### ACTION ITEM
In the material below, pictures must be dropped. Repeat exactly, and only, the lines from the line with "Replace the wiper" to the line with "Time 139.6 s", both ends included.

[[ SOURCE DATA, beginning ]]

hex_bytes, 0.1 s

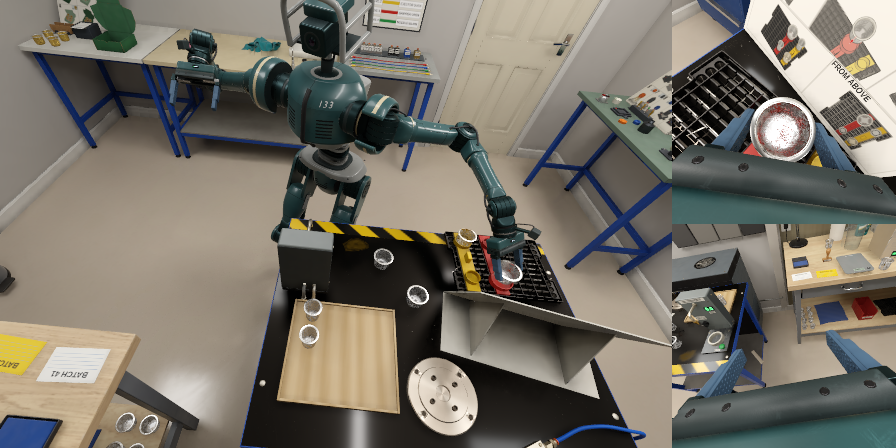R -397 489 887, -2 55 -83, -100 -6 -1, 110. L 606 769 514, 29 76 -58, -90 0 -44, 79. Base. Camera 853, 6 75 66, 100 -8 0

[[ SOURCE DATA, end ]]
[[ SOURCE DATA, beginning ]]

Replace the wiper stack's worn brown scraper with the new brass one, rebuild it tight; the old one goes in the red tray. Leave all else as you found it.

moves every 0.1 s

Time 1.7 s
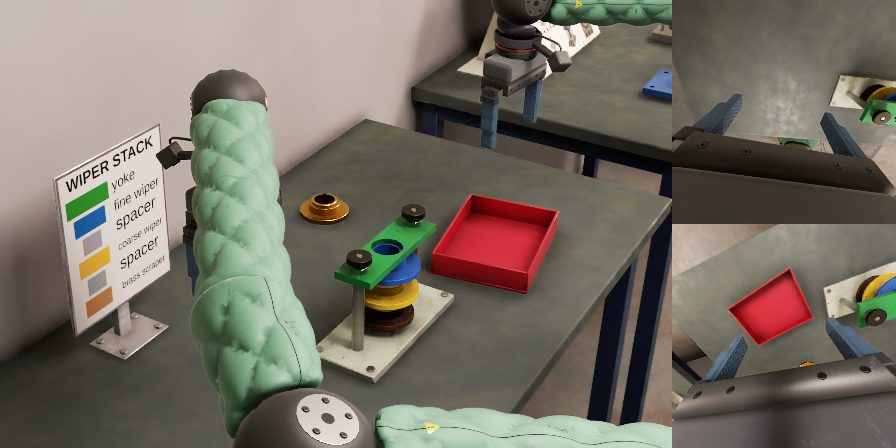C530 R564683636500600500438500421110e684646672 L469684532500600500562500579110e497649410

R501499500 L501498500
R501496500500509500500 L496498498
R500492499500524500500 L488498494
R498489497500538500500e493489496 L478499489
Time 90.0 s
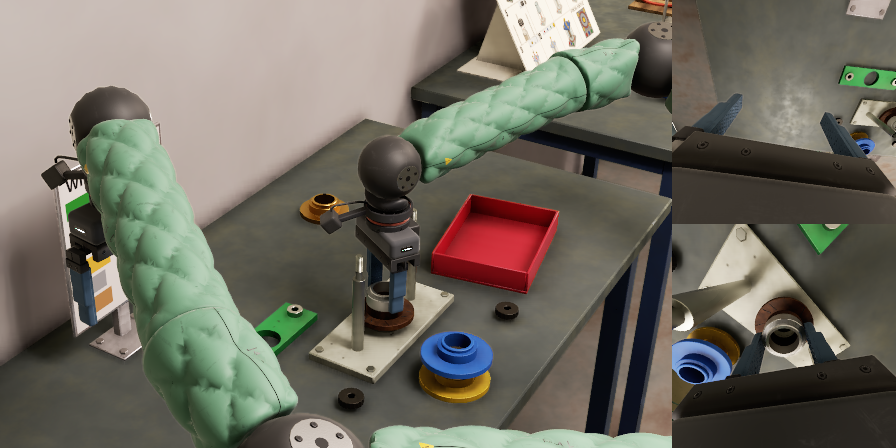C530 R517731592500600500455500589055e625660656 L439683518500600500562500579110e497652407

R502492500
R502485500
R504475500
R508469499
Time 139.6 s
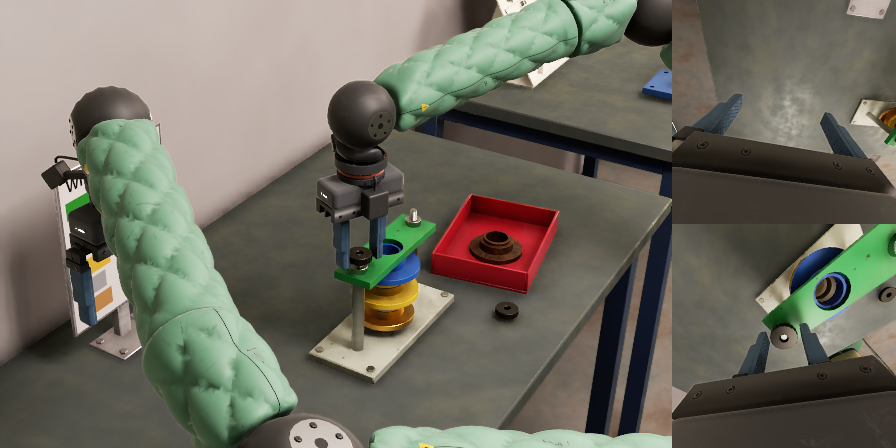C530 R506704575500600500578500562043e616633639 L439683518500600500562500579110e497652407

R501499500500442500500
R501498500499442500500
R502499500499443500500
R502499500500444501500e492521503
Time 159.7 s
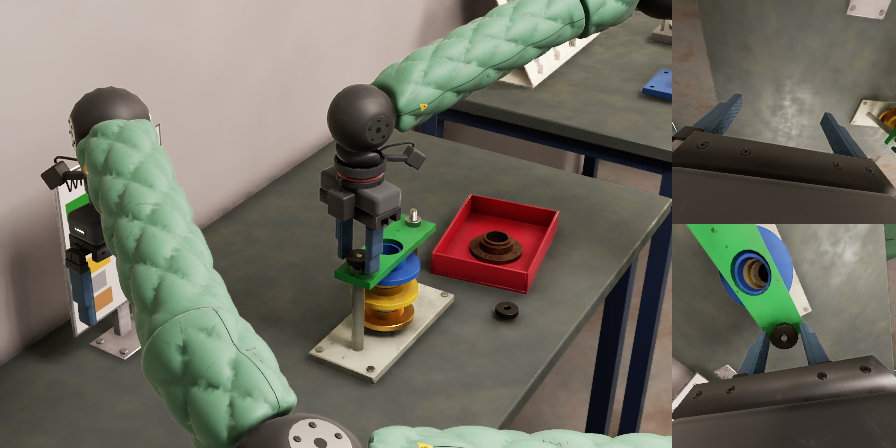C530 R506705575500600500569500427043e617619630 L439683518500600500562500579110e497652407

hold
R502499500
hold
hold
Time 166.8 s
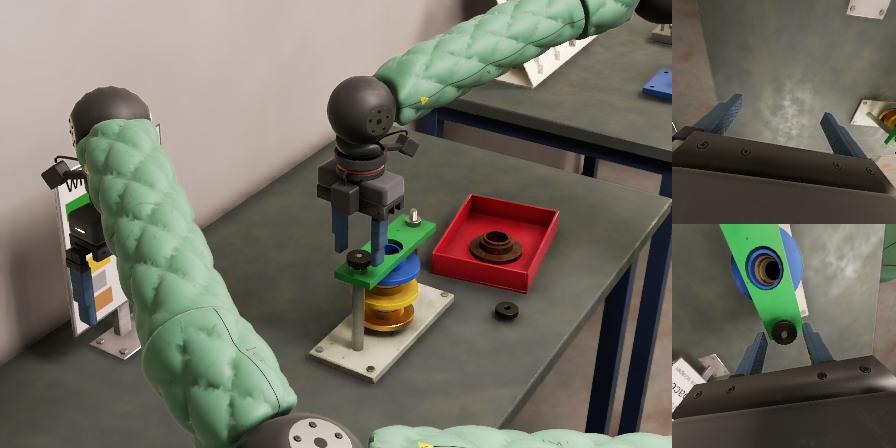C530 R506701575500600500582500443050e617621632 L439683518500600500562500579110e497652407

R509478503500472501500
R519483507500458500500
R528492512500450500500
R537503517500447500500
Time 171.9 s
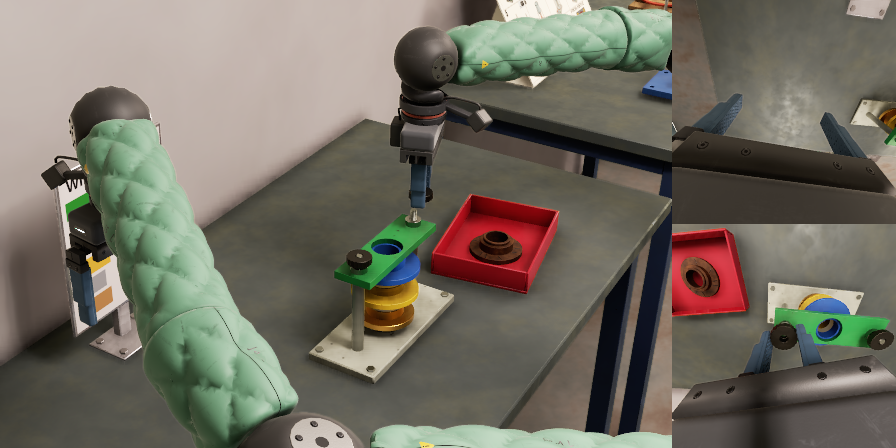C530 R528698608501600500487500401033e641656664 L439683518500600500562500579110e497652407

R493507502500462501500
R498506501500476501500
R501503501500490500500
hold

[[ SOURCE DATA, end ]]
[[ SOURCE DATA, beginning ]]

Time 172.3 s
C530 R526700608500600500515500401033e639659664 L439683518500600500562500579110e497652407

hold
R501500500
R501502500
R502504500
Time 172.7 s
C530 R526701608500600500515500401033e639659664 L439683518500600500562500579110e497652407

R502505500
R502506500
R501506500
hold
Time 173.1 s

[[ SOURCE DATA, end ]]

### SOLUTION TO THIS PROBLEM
Replace the wiper stack's worn brown scraper with the new brass one, rebuild it tight; the old one goes in the red tray. Leave all else as you found it.

moves every 0.1 s

Time 1.7 s
C530 R564683636500600500438500421110e684646672 L469684532500600500562500579110e497649410

R501499500 L501498500
R501496500500509500500 L496498498
R500492499500524500500 L488498494
R498489497500538500500e493489496 L478499489
Time 90.0 s
C530 R517731592500600500455500589055e625660656 L439683518500600500562500579110e497652407

R502492500
R502485500
R504475500
R508469499
Time 139.6 s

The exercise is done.